“In many ways, the pool is as deep and as broad as we’ve seen it in past years. The quality of the pool was truly outstanding,” Dean of Admission Janet Rapelye said in an interview. “It’s so humbling to read these applications and know how strong these candidates are.”
The decision letters were mailed out at noon on Wednesday, and students were able to check the status of their application through an online notification system beginning at 5 p.m. that day. The decisions came two days earlier than in past years, a decision Rapelye said the deans of Ivy League schools made together.
“The Ivy deans every year in our annual meeting set a date so that we’re all announcing on the same date,” Rapelye said. “We moved up the time frame to make sure that the press release went up in the middle of the day and not the end of the day.”
Interest in the University’s engineering program continued to increase this year, with 23 percent of accepted students indicating that they planned to pursue the B.S.E. degree program.
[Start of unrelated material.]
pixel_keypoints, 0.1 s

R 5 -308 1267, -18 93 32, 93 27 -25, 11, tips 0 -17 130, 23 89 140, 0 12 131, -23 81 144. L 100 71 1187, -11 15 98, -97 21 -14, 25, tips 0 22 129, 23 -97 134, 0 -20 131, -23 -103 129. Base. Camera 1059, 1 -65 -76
This statistic is up 4 percent from last year and 6 percent from 2009, a fact Rapelye attributed to more recruitment of engineers by both the University and the engineering school.
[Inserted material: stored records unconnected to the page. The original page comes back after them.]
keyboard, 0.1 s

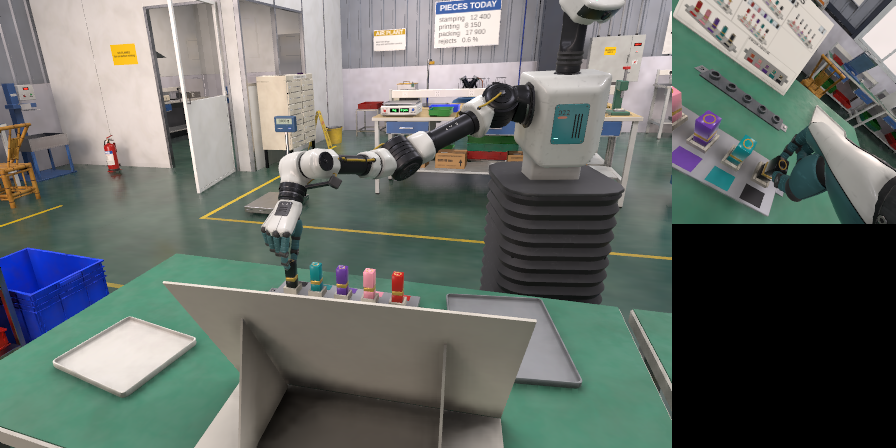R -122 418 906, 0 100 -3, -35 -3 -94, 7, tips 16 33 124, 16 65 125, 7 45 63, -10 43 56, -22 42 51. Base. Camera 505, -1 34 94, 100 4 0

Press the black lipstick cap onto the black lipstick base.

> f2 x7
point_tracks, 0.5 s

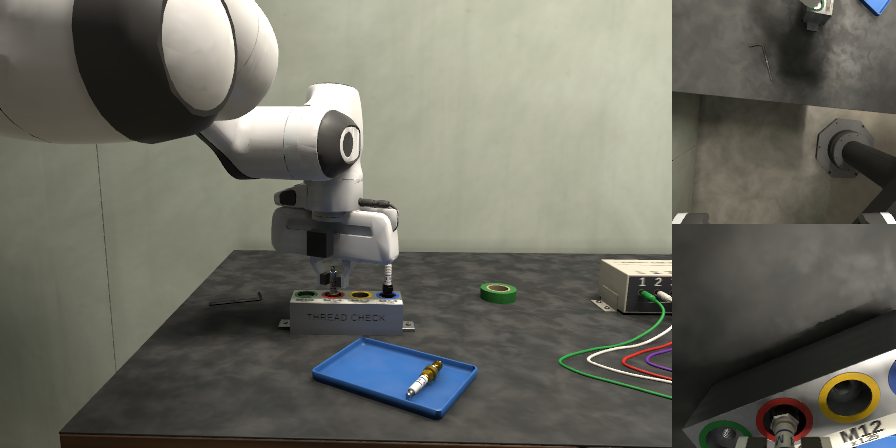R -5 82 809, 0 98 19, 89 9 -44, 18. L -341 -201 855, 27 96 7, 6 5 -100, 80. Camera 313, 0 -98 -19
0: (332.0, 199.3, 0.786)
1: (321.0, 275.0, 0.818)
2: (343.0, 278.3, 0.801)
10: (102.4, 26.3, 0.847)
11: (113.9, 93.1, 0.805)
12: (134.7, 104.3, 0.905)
“We’re delighted that our engineering school is so highly regarded,” Rapelye said. “We’ve done group travel with several of our colleagues that have engineering programs or are engineering schools, specifically to reach out to students who might be B.S.E. candidates. The engineering school itself has continued to offer tours, and they do an excellent job.”
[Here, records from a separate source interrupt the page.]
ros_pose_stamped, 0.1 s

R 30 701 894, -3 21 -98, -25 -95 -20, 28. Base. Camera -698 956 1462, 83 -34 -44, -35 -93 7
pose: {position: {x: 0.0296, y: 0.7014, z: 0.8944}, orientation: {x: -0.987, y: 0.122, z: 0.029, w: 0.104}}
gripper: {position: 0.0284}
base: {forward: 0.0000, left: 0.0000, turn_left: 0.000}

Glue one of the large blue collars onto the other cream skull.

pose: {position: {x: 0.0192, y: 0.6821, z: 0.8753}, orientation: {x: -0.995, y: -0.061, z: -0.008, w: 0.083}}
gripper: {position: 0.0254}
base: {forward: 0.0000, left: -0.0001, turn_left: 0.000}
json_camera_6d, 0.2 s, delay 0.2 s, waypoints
The racial and ethnic backgrounds of accepted students remained nearly constant compared with the Class of 2014, with the percentage of students identifying as black or African-American declining from 9.4 to 9.1, the percentage of those identifying as Hispanic or Latino declining from 10.0 to 9.8 and the percentage of those identifying as Asian increasing from 21.5 to 22.0. The percentage of females accepted declined from 50.0 to 49.3, and international students make up 10.3 percent of the admitted class, the same proportion as last year.
Rapelye said she was excited to have admitted students from countries that have not seen students enrolled at Princeton for over six years, including Algeria, Saudi Arabia, Sierra Leone, Slovenia and St. Vincent and the Grenadines.
“We don’t have quotas; we just take the best students, but I love seeing where they’re from and love reading their applications,” Rapelye said.
For the third year in a row, the University expects to enroll 1,300 students as part of a gradual plan to increase the size of the undergraduate student body to 5,200 by the 2012-13 academic year. With the number of accepted students increasing by over 100 this year, the yield rate required to reach this enrollment level is 56.9 percent. This percentage matches exactly the yield rate the University announced last May for the Class of 2014.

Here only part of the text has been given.